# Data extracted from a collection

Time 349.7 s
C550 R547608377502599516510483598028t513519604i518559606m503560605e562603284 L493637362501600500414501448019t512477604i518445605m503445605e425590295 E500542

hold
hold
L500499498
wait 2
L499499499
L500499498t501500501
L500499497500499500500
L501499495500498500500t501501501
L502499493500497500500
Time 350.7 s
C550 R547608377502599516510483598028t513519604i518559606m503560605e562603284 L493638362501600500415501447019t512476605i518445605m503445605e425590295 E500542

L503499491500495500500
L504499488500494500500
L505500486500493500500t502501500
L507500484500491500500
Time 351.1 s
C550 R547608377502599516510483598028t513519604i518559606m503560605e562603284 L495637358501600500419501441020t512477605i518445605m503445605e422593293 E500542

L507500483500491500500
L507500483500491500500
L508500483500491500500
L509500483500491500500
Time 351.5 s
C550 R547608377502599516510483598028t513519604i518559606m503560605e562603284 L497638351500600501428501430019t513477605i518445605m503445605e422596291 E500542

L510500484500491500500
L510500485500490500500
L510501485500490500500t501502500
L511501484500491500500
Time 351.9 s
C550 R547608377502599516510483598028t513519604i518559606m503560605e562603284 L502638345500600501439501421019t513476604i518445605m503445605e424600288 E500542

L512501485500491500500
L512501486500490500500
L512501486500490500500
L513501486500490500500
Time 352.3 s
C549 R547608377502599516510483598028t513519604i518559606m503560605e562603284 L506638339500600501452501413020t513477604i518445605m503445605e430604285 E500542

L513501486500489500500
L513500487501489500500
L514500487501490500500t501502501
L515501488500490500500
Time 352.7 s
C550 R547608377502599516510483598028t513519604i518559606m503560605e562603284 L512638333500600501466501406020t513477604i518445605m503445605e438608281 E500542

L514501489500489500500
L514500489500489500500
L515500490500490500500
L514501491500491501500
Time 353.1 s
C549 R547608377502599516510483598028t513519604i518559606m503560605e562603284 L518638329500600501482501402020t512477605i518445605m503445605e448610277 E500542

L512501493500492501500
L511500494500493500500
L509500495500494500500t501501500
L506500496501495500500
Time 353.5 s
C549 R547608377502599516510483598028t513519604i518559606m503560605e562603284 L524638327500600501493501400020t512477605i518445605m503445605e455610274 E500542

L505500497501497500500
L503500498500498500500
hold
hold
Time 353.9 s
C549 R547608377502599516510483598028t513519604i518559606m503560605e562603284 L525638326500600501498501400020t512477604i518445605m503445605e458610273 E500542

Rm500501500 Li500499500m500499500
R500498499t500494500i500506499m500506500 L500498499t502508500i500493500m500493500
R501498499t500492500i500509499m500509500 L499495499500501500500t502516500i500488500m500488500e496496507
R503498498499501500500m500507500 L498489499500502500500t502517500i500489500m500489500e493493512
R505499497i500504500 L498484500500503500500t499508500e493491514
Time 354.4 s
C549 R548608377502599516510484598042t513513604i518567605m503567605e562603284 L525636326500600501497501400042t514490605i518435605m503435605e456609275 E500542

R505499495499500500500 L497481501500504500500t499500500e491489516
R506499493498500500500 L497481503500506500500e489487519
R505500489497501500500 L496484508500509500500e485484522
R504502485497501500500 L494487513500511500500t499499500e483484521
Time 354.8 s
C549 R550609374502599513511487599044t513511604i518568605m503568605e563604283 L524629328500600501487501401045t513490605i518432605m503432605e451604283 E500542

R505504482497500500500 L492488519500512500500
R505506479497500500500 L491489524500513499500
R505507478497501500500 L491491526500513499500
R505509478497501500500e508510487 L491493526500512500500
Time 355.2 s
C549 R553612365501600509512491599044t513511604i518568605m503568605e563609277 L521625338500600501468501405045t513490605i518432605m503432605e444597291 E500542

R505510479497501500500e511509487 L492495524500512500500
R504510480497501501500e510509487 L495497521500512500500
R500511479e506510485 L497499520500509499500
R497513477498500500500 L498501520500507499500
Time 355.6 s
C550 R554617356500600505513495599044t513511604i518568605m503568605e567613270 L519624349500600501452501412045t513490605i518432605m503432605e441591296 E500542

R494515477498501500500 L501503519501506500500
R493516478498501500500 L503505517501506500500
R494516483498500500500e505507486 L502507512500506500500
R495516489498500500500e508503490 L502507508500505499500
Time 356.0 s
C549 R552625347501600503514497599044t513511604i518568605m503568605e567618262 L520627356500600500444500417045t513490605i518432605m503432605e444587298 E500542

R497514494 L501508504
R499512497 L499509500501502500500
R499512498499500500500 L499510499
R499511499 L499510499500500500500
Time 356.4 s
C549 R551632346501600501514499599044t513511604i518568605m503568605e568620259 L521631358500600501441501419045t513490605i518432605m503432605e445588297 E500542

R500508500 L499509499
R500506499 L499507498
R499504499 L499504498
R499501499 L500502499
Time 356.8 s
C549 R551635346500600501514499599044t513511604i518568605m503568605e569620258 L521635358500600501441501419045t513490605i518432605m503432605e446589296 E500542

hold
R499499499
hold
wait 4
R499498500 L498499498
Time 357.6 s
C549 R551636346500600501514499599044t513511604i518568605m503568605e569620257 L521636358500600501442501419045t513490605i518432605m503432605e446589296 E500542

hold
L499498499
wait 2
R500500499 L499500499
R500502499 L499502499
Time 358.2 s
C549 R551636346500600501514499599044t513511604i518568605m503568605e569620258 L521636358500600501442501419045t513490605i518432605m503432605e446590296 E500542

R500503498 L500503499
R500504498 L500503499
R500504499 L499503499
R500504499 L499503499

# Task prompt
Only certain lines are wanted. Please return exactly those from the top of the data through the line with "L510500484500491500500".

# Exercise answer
Time 349.7 s
C550 R547608377502599516510483598028t513519604i518559606m503560605e562603284 L493637362501600500414501448019t512477604i518445605m503445605e425590295 E500542

hold
hold
L500499498
wait 2
L499499499
L500499498t501500501
L500499497500499500500
L501499495500498500500t501501501
L502499493500497500500
Time 350.7 s
C550 R547608377502599516510483598028t513519604i518559606m503560605e562603284 L493638362501600500415501447019t512476605i518445605m503445605e425590295 E500542

L503499491500495500500
L504499488500494500500
L505500486500493500500t502501500
L507500484500491500500
Time 351.1 s
C550 R547608377502599516510483598028t513519604i518559606m503560605e562603284 L495637358501600500419501441020t512477605i518445605m503445605e422593293 E500542

L507500483500491500500
L507500483500491500500
L508500483500491500500
L509500483500491500500
Time 351.5 s
C550 R547608377502599516510483598028t513519604i518559606m503560605e562603284 L497638351500600501428501430019t513477605i518445605m503445605e422596291 E500542

L510500484500491500500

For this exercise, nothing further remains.